Лесная колдунья - Гордиенко Галина Анатольевна. Страница 6

«Бог им судья, — невозмутимо отвечала мама. — На чужой роток не накинешь платок. Отсюда Васю моего унесли, и меня отсюда же унесут…»

Екатерина Васильевна раздвинула на день портьеры: Васеньку в честь папы назвали, это тоже незримой кровной ниточкой привязывало к деревенской племяннице.

Екатерина Васильевна вырулила с огороженной территории элитного жилого комплекса и повернула на Петроградскую сторону. В субботнее утро машин оказалось немного, она очень удачно попала в «зеленую волну» и без остановок доехала до улицы Максима Горького. Припарковалась и окинула знакомый с детства дом печальным взглядом: «Видишь, одна я осталась. Мамы, папы, Светланки — давно нет, а мы с тобой все коптим небо…»

Она прошла через высокую арку когда-то помпезного сталинского дома и вошла в угловой подъезд. Поднялась на древнем лифте — двери в нем не автоматические, нужно закрывать руками — на последний этаж. И озабоченно нахмурилась: люк на чердак снова открыт. Сколько раз звонила в ДЭЗ — бесполезно…
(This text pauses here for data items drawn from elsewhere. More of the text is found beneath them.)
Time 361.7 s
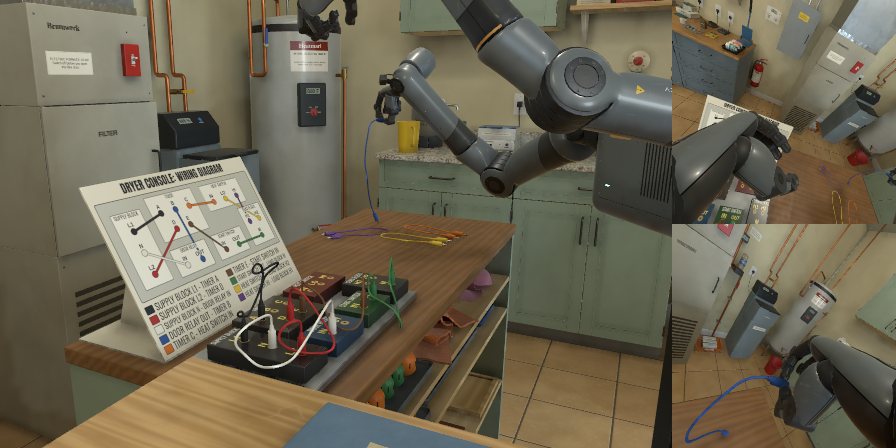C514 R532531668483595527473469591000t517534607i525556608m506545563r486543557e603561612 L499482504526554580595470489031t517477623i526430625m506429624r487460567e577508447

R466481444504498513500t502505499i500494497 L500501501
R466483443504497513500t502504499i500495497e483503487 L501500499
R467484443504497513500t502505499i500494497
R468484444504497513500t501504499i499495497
Подошла к нужной квартире, и сердце защемило — ничего не менялось, на двери по-прежнему пять разномастных звонков, под одним до сих пор наклеена бумажка с фамилией матери.
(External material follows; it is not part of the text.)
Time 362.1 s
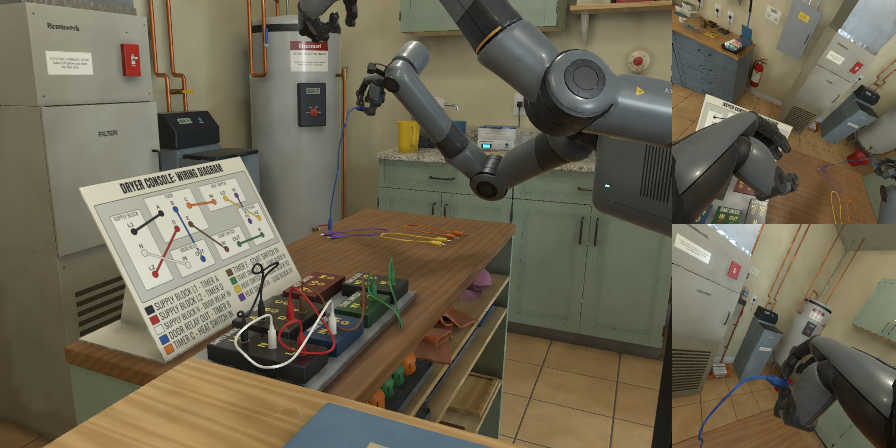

Екатерина Васильевна сморгнула невольные слезы: никогда уже, нажав на черную кнопочку, она не услышит за дверью маминого голоса: «Катюша, ты?»

Старый английский замок слушался плохо, она с трудом провернула ключ. Вошла в темный коридор и поморщилась: на пороге ближней комнаты тут же появилась соседка, одинокая, желчная старуха, сколько она матери крови попортила…
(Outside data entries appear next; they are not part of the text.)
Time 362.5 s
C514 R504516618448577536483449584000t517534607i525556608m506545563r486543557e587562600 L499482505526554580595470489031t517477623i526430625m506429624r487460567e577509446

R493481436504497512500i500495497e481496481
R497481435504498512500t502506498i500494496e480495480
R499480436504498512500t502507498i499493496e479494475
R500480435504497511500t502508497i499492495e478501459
Екатерина Васильевна хмуро поздоровалась и быстро пошла по коридору, сделав вид, что не заметила намерения бывшей соседки пообщаться.

Вот уж с кем говорить не хотелось, в прошлый приезд старуха потребовала с Екатерины Васильевны «компенсацию за моральный ущерб». Якобы перед самой смертью мама слишком громко кричала по ночам, лишая ее сна, мол, до сих пор мучают головные боли…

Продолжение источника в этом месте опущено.